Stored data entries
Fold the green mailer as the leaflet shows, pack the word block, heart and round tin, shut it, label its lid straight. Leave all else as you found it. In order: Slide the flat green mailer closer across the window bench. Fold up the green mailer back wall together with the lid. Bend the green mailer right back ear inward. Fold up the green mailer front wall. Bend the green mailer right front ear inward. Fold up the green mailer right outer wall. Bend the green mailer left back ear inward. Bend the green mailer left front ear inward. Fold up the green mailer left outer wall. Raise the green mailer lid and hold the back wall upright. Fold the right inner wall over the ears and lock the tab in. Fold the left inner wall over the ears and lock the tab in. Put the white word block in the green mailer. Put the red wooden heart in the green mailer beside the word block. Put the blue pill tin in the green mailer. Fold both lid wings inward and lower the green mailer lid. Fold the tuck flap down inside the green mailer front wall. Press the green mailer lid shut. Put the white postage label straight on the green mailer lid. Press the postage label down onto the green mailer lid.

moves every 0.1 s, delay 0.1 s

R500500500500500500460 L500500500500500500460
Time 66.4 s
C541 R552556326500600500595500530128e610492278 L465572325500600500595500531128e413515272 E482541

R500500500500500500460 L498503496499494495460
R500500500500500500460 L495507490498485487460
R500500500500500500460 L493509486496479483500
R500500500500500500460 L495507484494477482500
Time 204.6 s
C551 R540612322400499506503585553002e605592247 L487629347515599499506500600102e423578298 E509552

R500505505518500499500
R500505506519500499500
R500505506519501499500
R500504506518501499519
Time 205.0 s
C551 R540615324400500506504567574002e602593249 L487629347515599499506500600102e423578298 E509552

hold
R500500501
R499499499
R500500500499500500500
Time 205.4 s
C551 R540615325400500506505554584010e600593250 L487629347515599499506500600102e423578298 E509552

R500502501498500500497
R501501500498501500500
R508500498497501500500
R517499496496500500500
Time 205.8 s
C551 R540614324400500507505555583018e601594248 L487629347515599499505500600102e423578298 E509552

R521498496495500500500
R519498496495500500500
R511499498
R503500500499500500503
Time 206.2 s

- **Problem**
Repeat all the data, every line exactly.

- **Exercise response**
Fold the green mailer as the leaflet shows, pack the word block, heart and round tin, shut it, label its lid straight. Leave all else as you found it. In order: Slide the flat green mailer closer across the window bench. Fold up the green mailer back wall together with the lid. Bend the green mailer right back ear inward. Fold up the green mailer front wall. Bend the green mailer right front ear inward. Fold up the green mailer right outer wall. Bend the green mailer left back ear inward. Bend the green mailer left front ear inward. Fold up the green mailer left outer wall. Raise the green mailer lid and hold the back wall upright. Fold the right inner wall over the ears and lock the tab in. Fold the left inner wall over the ears and lock the tab in. Put the white word block in the green mailer. Put the red wooden heart in the green mailer beside the word block. Put the blue pill tin in the green mailer. Fold both lid wings inward and lower the green mailer lid. Fold the tuck flap down inside the green mailer front wall. Press the green mailer lid shut. Put the white postage label straight on the green mailer lid. Press the postage label down onto the green mailer lid.

moves every 0.1 s, delay 0.1 s

R500500500500500500460 L500500500500500500460
Time 66.4 s
C541 R552556326500600500595500530128e610492278 L465572325500600500595500531128e413515272 E482541

R500500500500500500460 L498503496499494495460
R500500500500500500460 L495507490498485487460
R500500500500500500460 L493509486496479483500
R500500500500500500460 L495507484494477482500
Time 204.6 s
C551 R540612322400499506503585553002e605592247 L487629347515599499506500600102e423578298 E509552

R500505505518500499500
R500505506519500499500
R500505506519501499500
R500504506518501499519
Time 205.0 s
C551 R540615324400500506504567574002e602593249 L487629347515599499506500600102e423578298 E509552

hold
R500500501
R499499499
R500500500499500500500
Time 205.4 s
C551 R540615325400500506505554584010e600593250 L487629347515599499506500600102e423578298 E509552

R500502501498500500497
R501501500498501500500
R508500498497501500500
R517499496496500500500
Time 205.8 s
C551 R540614324400500507505555583018e601594248 L487629347515599499505500600102e423578298 E509552

R521498496495500500500
R519498496495500500500
R511499498
R503500500499500500503
Time 206.2 s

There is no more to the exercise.